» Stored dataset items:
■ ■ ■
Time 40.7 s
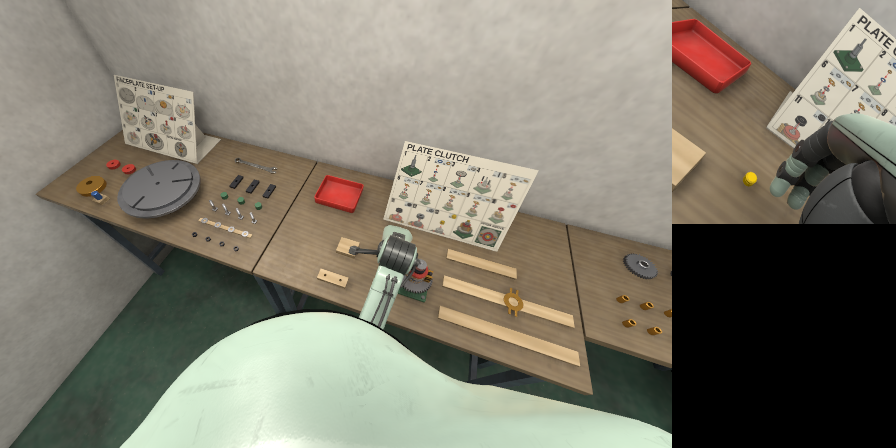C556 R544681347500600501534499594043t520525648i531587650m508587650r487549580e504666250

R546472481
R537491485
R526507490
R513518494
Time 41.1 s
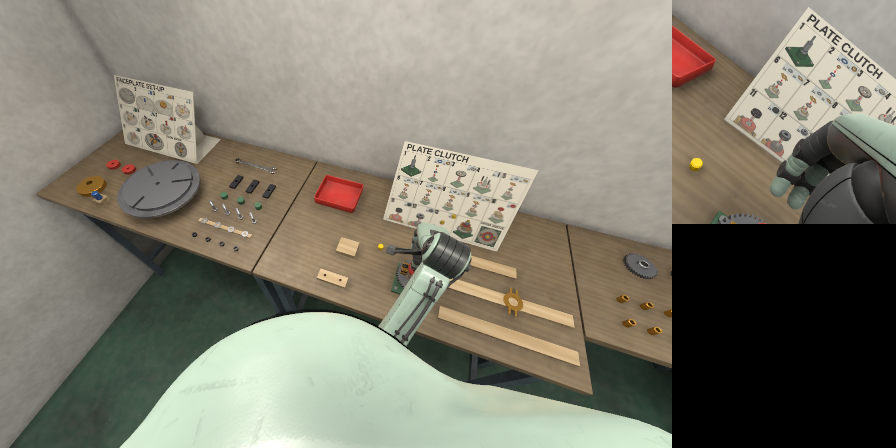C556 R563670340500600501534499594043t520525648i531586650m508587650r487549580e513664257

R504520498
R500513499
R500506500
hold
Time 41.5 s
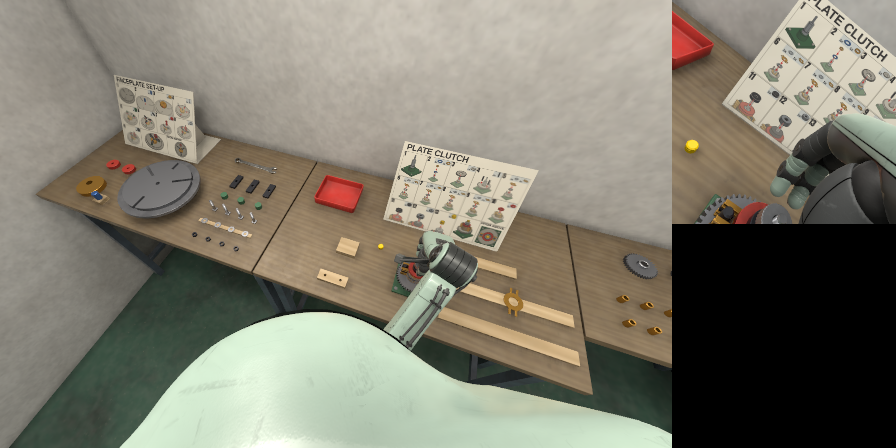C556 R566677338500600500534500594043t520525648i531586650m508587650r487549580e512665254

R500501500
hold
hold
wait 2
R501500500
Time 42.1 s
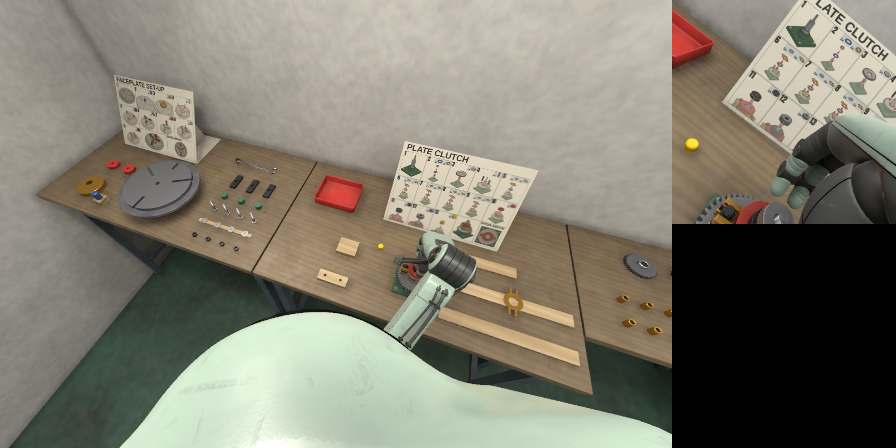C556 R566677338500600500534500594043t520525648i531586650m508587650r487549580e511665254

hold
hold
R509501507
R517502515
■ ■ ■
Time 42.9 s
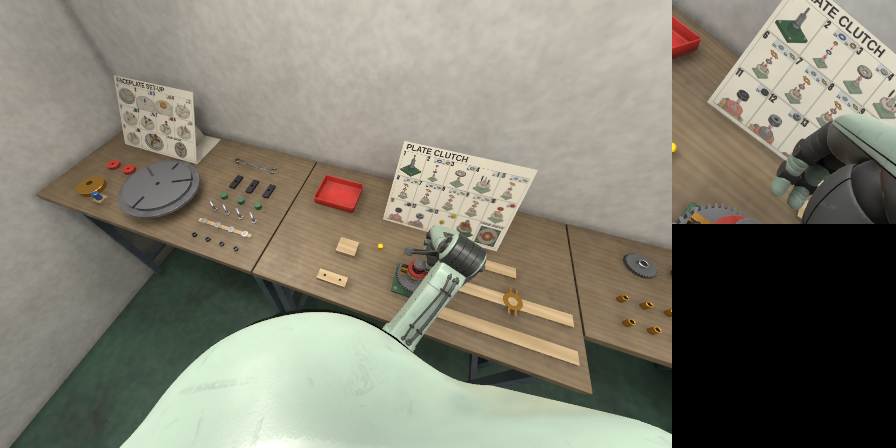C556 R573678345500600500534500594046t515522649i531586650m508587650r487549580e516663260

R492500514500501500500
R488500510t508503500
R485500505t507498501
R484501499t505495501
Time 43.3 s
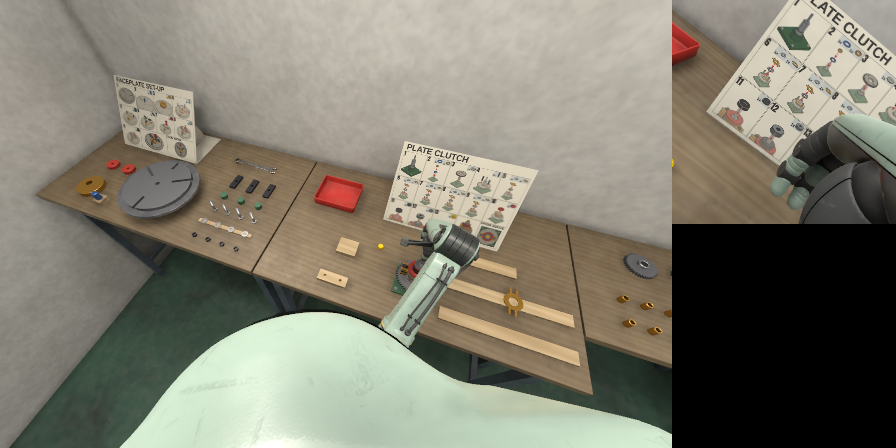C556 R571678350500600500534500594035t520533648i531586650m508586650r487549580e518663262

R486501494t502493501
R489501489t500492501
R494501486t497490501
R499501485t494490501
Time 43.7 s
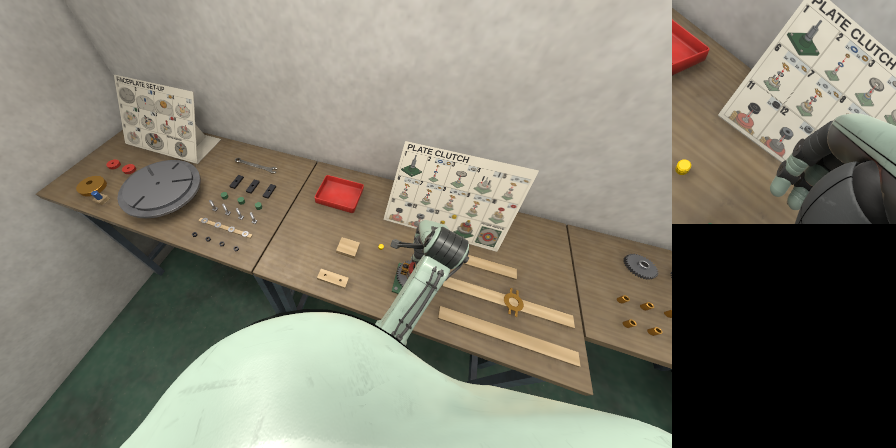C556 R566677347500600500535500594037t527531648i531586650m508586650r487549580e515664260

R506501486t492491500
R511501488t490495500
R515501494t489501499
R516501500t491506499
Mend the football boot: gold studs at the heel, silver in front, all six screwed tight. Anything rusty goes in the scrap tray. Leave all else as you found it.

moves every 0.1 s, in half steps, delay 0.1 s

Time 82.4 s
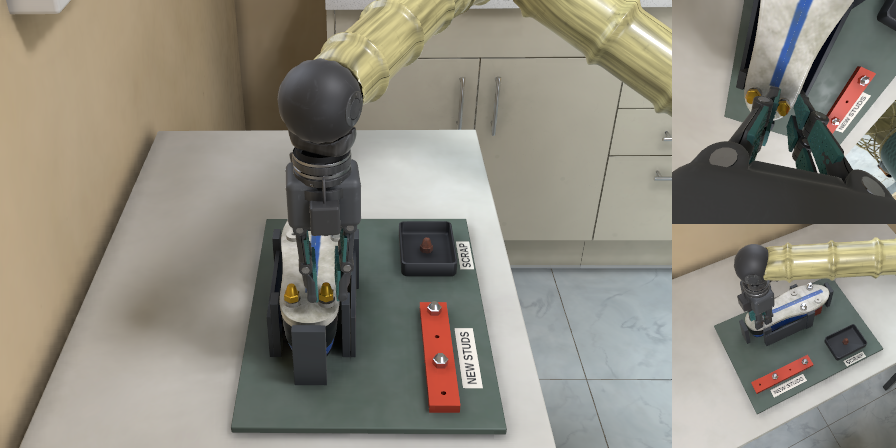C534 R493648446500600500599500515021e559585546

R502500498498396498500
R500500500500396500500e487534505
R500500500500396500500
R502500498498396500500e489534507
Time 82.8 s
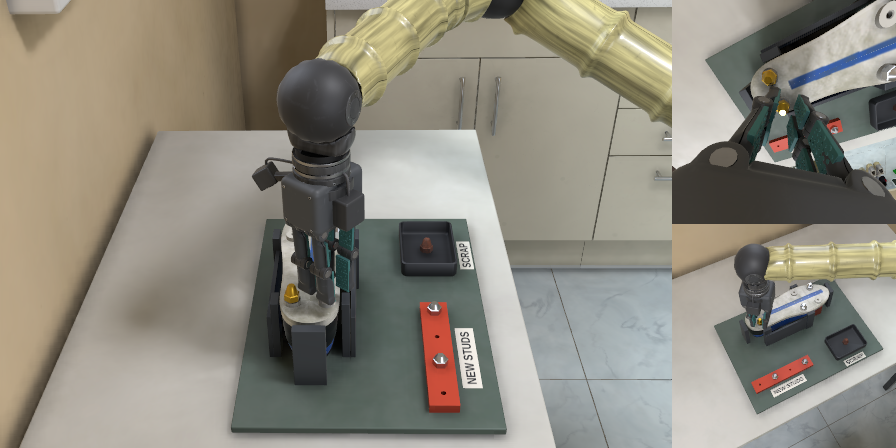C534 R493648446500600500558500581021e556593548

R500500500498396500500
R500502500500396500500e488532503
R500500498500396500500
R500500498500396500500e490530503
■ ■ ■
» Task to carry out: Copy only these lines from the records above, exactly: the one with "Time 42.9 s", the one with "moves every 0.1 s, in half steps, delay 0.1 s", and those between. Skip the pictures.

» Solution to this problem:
Time 42.9 s
C556 R573678345500600500534500594046t515522649i531586650m508587650r487549580e516663260

R492500514500501500500
R488500510t508503500
R485500505t507498501
R484501499t505495501
Time 43.3 s
C556 R571678350500600500534500594035t520533648i531586650m508586650r487549580e518663262

R486501494t502493501
R489501489t500492501
R494501486t497490501
R499501485t494490501
Time 43.7 s
C556 R566677347500600500535500594037t527531648i531586650m508586650r487549580e515664260

R506501486t492491500
R511501488t490495500
R515501494t489501499
R516501500t491506499
Mend the football boot: gold studs at the heel, silver in front, all six screwed tight. Anything rusty goes in the scrap tray. Leave all else as you found it.

moves every 0.1 s, in half steps, delay 0.1 s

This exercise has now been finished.